Piano pandemico datato e inattuato, De Falco e De Bonis: “Conte e Speranza rispondano”

I due senatori hanno presentato un'interrogazione al presidente del Consiglio e al ministro alla Salute

“È paradossale scoprire che il governo prende decisioni che limitano fortemente la libertà dei cittadini e costringono le attività commerciali ad attività assurde, ma intanto il Piano pandemico deve ancora essere aggiornato. L’ultima elaborazione, infatti, risale al 2006. Nel frattempo, si è ritenuto di istituire una task force di esperti pagati profumatamente, che però a tutt’oggi non sappiamo se abbiano elaborato un nuovo piano. Fatto ancor più grave, non è stata data tempestiva attuazione a quel Piano, per quanto datato. Tutto questo quando i segnali di una pandemia erano già più che evidenti, determinando quindi una risposta improvvisata e caotica. D’altro canto, il serio rischio di epidemie di virus da animali selvatici era noto alle autorità da molti anni. Mentre il sistema sanitario italiano è in affanno per fare fronte a questa gravissima emergenza epidemiologica, il governo che fa? Decide di destinare alla sanità pubblica soltanto 9 miliardi di euro del Recovery Plan. Per tutti questi motivi abbiamo presentato al Presidente Conte e al Ministro Speranza un’interrogazione al fine di avere chiarimenti sulla gestione dell’emergenza da Covid-19”.

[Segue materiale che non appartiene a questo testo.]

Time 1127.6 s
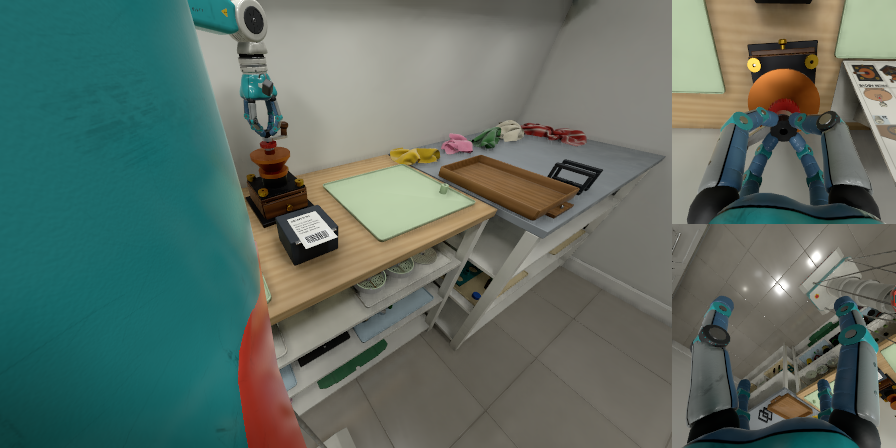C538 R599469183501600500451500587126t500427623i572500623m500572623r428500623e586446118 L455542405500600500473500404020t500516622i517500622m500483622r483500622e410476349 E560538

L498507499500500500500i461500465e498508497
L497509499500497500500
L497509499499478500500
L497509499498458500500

Lo dichiarano in una nota congiunta i senatori Saverio De Bonis e Gregorio De Falco nel commentare l’interrogazione da loro presentata al Presidente del Consiglio Giuseppe Conte e al ministro della Salute Roberto Speranza.

“A Conte e a Speranza – spiegano i senatori – abbiamo chiesto quali siano i motivi del mancato aggiornamento del Piano pandemico, che rappresenta una grave omissione da ascrivere ai responsabili della Direzione generale del Ministero, e se corrisponda al vero che sia stata richiesta dall’allora direttore generale della Prevenzione al Ministero, Ranieri Guerra, la modifica della data del Piano pandemico del 2006; come mai non sia stata data attuazione al Piano, benché datato, che non avrebbe certamente privato il Paese, gli operatori sanitari e i cittadini delle minime dotazioni di difesa e dell’organizzazione di comando e controllo necessaria a gestire ordinatamente l’emergenza; se il Governo non ritenga che il punto principale non sia il mancato aggiornamento del Piano, pure imbarazzante, ma la colpevole inutilizzazione di quello strumento; se non si ritenga inopportuno, oggi, che il Governo, non avendo adottato alcuna strategia, punti tutto sempre e solo sul distanziamento fisico, ovvero sulla proiezione delle responsabilità sui cittadini; quali iniziative intenda assumere al fine di destinare più risorse, rispetto ai soli 9 miliardi previsti dal “Recovery Plan”, alla sanità pubblica per evitare in futuro il ripetersi di una gestione inadeguata, titubante, improvvisata e caotica come quella che abbiamo avuto con l’emergenza Covid-19″.